Injury to the joint provokes a number of local pathophysiological changes, including synthesis of inflammatory cytokines, death of chondrocytes, breakdown of the extra-cellular matrix of cartilage, and reduced synthesis of matrix macromolecules. These processes combine to engender the subsequent development of post-traumatic osteoarthritis (PTOA). To prevent this from happening, it is necessary to inhibit these disparate responses to injury; given their heterogeneity, this is challenging. However, dexamethasone has the necessary pleiotropic properties required of a drug for this purpose. Using in vitro models, we have shown that low doses of dexamethasone sustain the synthesis of cartilage proteoglycans while inhibiting their breakdown after injurious compression in the presence or absence of inflammatory cytokines. Under these conditions, dexamethasone is non-toxic and maintains the viability of chondrocytes exposed chronically to such cytokines as interleukin (IL) -1, IL-6, and tumor necrosis factor-α. Moreover, the anti-inflammatory properties of dexamethasone have been appreciated for decades. In view of this information, we have initiated a pilot clinical study to determine whether a single, intra-articular injection of dexamethasone into the wrist shows promise in preventing PTOA after intra-articular fracture of the distal radius.
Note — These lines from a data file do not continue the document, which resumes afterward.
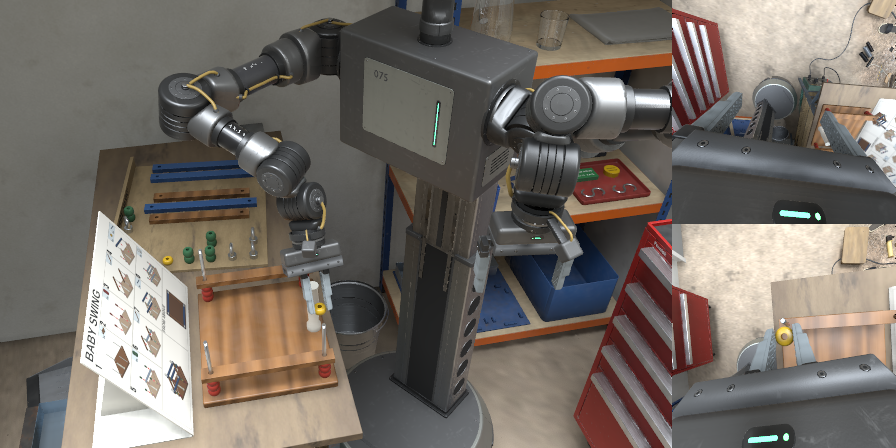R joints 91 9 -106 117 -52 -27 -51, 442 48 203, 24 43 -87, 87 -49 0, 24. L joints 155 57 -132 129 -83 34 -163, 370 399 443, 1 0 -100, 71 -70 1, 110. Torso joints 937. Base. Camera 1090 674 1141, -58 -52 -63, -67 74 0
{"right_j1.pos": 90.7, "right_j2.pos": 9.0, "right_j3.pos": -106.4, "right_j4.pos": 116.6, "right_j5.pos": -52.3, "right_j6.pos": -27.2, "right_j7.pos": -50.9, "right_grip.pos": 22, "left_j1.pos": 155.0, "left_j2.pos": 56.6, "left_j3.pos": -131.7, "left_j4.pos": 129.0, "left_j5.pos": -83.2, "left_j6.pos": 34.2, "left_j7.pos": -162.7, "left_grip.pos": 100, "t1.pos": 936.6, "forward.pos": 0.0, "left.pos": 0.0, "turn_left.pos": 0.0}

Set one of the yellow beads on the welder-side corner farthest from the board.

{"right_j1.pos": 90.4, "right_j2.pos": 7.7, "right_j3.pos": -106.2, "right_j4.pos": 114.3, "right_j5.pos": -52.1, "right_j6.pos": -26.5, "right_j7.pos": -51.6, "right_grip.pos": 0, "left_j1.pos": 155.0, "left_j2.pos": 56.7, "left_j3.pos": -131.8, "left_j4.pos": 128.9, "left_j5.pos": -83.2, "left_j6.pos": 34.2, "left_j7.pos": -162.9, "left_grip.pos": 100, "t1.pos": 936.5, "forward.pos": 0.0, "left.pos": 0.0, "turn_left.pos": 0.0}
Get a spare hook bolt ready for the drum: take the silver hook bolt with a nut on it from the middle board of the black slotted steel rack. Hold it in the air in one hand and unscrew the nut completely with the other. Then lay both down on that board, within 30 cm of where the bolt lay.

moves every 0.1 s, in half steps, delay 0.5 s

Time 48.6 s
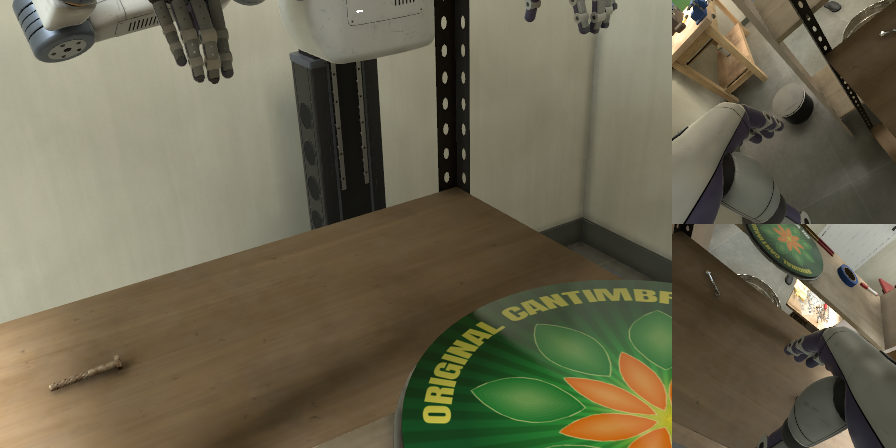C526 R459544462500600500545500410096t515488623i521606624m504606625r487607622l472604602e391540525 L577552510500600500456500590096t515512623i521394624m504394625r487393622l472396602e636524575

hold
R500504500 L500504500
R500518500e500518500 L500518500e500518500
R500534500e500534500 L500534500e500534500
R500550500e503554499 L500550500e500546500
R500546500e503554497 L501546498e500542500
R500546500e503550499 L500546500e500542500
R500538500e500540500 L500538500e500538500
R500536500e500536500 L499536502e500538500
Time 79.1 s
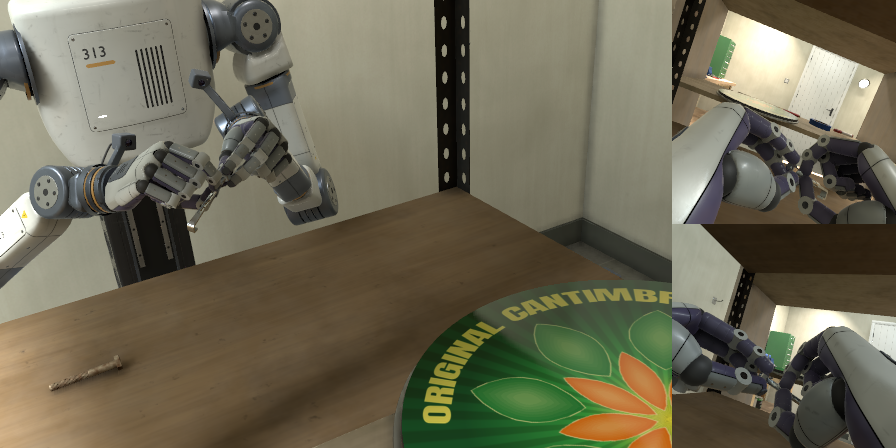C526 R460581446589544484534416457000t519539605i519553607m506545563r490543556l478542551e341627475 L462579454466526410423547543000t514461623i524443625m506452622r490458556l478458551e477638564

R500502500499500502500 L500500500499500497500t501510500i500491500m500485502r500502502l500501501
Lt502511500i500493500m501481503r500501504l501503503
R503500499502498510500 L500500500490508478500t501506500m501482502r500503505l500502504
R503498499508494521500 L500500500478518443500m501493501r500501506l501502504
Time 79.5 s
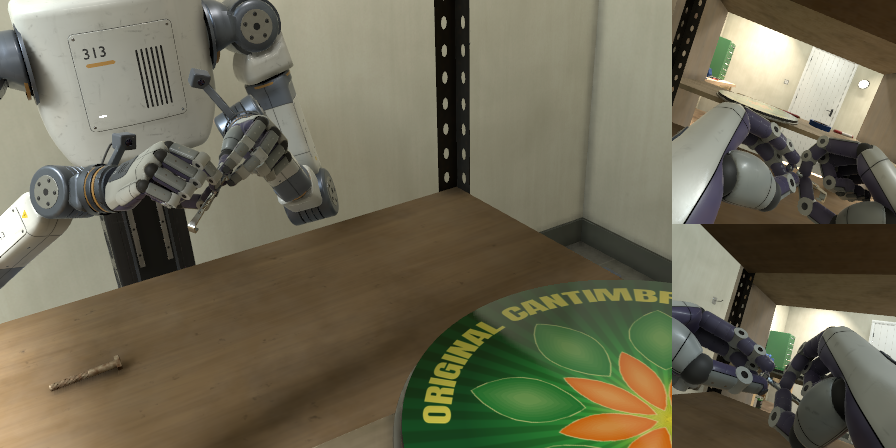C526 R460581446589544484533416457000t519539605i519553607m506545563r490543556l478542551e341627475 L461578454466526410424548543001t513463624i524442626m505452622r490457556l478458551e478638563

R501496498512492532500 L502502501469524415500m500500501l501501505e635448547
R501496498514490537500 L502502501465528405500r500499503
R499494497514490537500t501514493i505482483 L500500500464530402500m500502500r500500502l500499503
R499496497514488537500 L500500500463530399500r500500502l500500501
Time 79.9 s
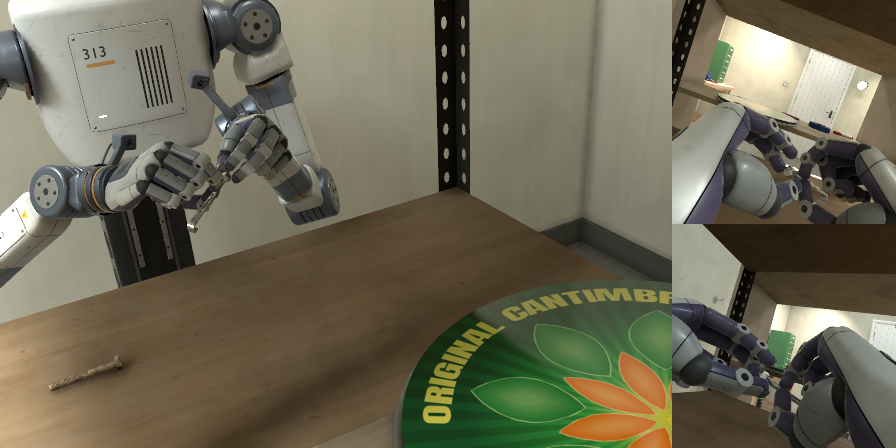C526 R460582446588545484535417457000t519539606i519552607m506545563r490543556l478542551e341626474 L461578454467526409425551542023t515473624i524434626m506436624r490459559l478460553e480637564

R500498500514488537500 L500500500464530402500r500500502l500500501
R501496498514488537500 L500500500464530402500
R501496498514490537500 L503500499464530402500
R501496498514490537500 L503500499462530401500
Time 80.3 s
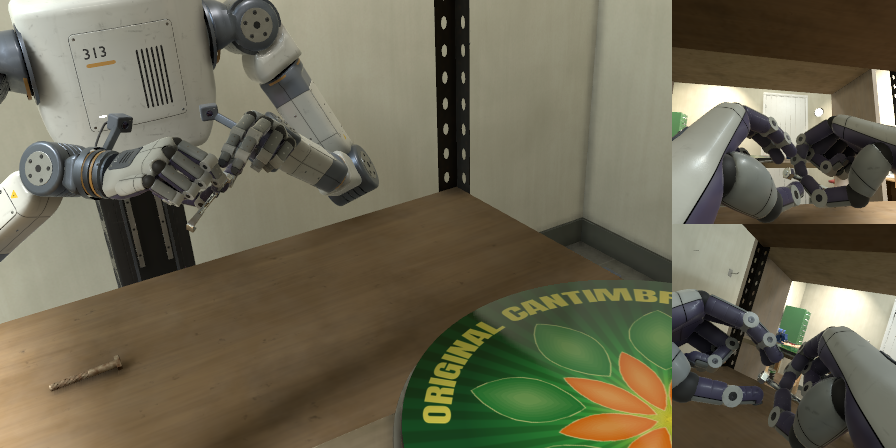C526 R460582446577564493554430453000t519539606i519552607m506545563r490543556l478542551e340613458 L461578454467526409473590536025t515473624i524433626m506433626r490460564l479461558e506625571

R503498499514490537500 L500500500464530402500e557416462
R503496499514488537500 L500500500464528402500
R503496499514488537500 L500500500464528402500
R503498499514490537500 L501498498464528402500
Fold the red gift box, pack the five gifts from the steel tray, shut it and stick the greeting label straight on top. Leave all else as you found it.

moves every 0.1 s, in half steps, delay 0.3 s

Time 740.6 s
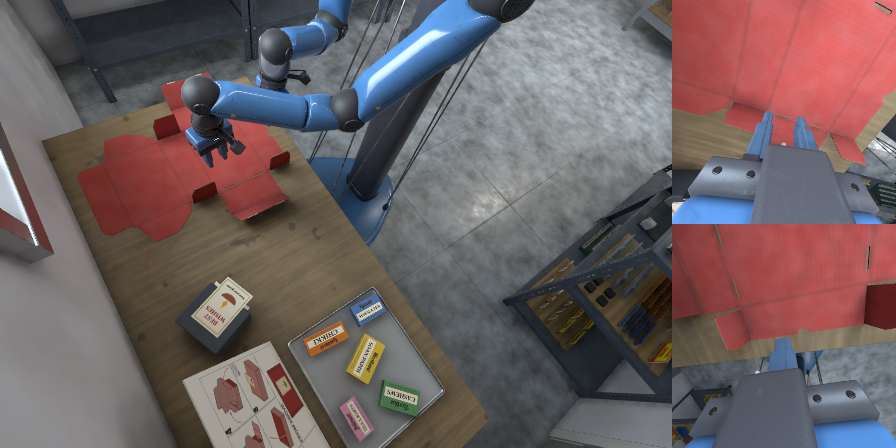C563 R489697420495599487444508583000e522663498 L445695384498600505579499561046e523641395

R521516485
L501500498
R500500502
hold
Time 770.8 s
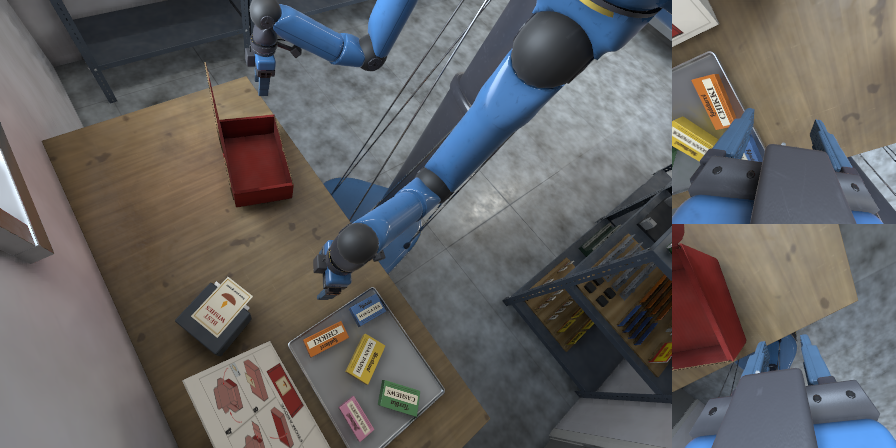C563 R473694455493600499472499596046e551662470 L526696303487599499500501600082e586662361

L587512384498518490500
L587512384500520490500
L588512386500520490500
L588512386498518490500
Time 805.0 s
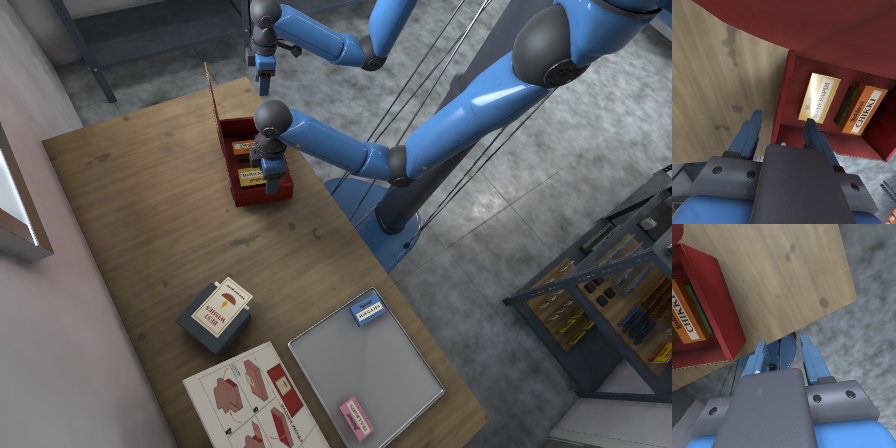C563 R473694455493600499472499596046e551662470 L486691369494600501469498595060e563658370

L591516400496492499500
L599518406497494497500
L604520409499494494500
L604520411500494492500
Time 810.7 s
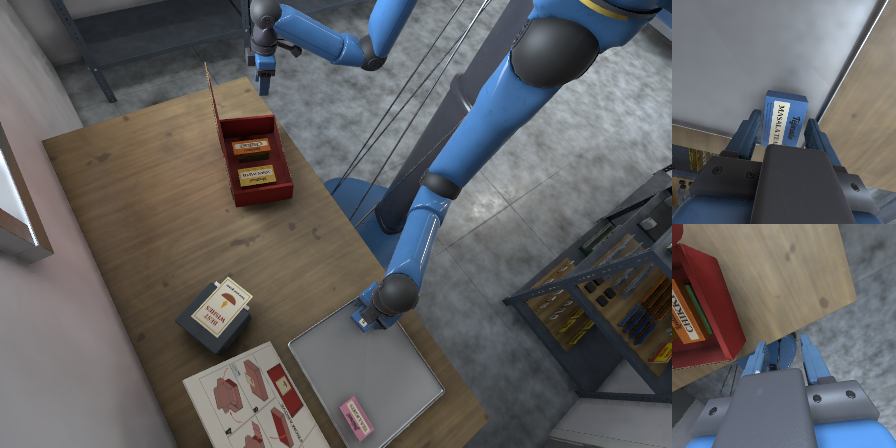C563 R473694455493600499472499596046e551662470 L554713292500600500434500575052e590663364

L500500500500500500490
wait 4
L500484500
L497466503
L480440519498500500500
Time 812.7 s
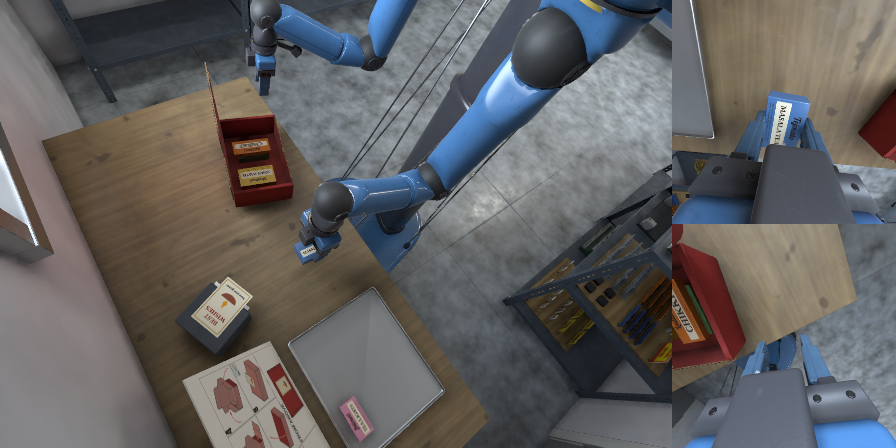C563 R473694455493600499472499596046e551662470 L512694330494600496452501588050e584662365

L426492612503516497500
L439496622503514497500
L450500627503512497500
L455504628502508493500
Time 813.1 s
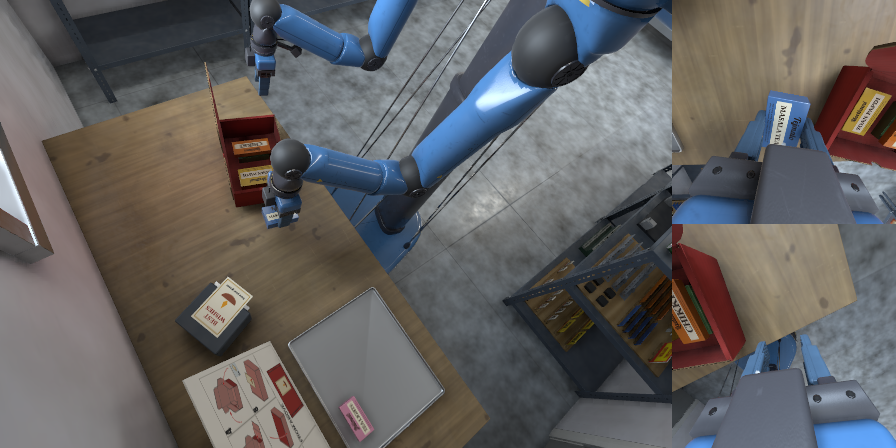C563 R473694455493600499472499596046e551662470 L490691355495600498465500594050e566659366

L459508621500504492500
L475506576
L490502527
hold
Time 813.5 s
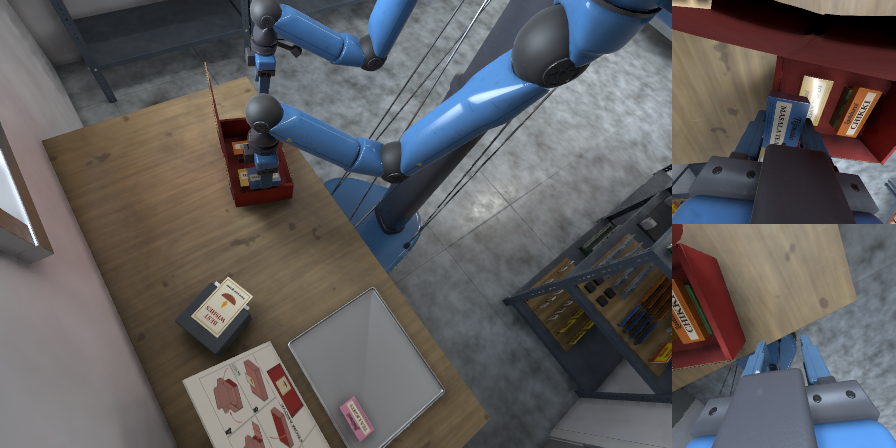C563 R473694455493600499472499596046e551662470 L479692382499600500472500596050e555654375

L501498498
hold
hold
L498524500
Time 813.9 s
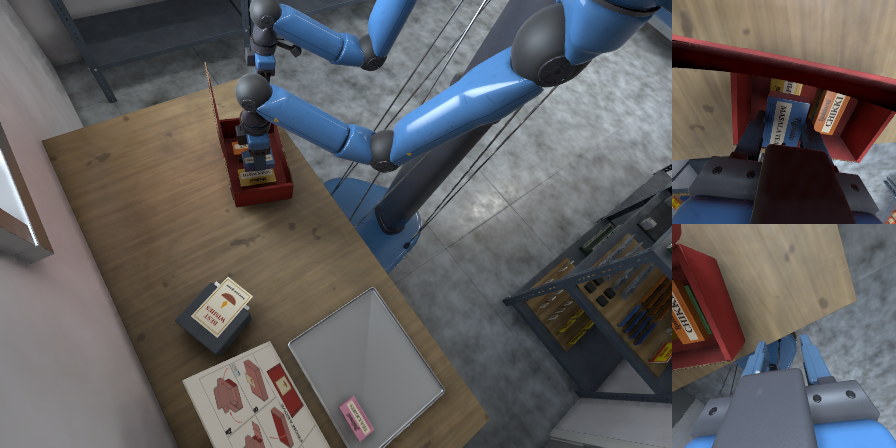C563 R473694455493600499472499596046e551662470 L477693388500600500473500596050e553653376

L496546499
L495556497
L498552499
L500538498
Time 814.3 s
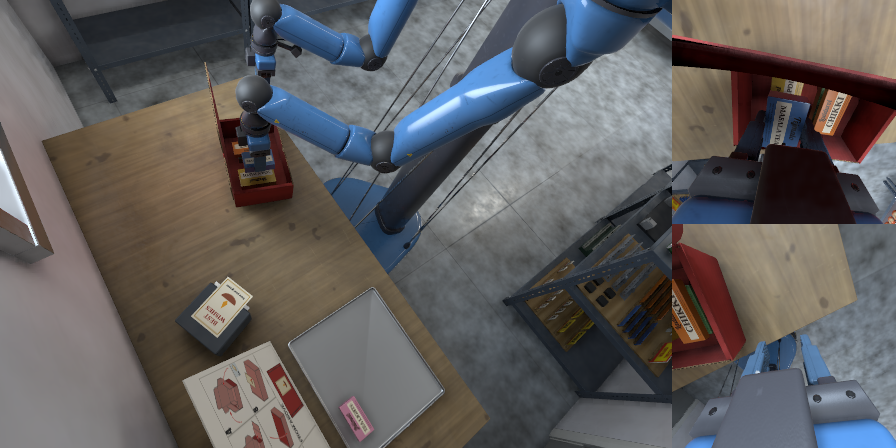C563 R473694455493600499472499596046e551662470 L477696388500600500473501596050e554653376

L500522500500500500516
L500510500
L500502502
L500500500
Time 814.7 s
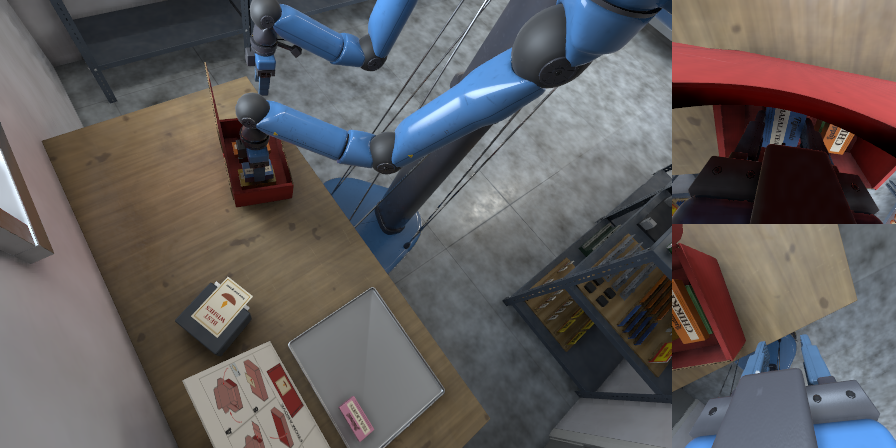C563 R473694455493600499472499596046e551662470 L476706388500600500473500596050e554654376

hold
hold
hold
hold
CLINICAL SIGNIFICANCE: Suppressing the various etiopathophysiological responses to injury in the joint is an attractive strategy for lowering the clinical burden of PTOA. The intra-articular administration of dexamethasone soon after injury offers a simple and inexpensive means of accomplishing this. © 2017 Orthopaedic Research Society. Published by Wiley Periodicals, Inc. J Orthop Res 35:406-411, 2017.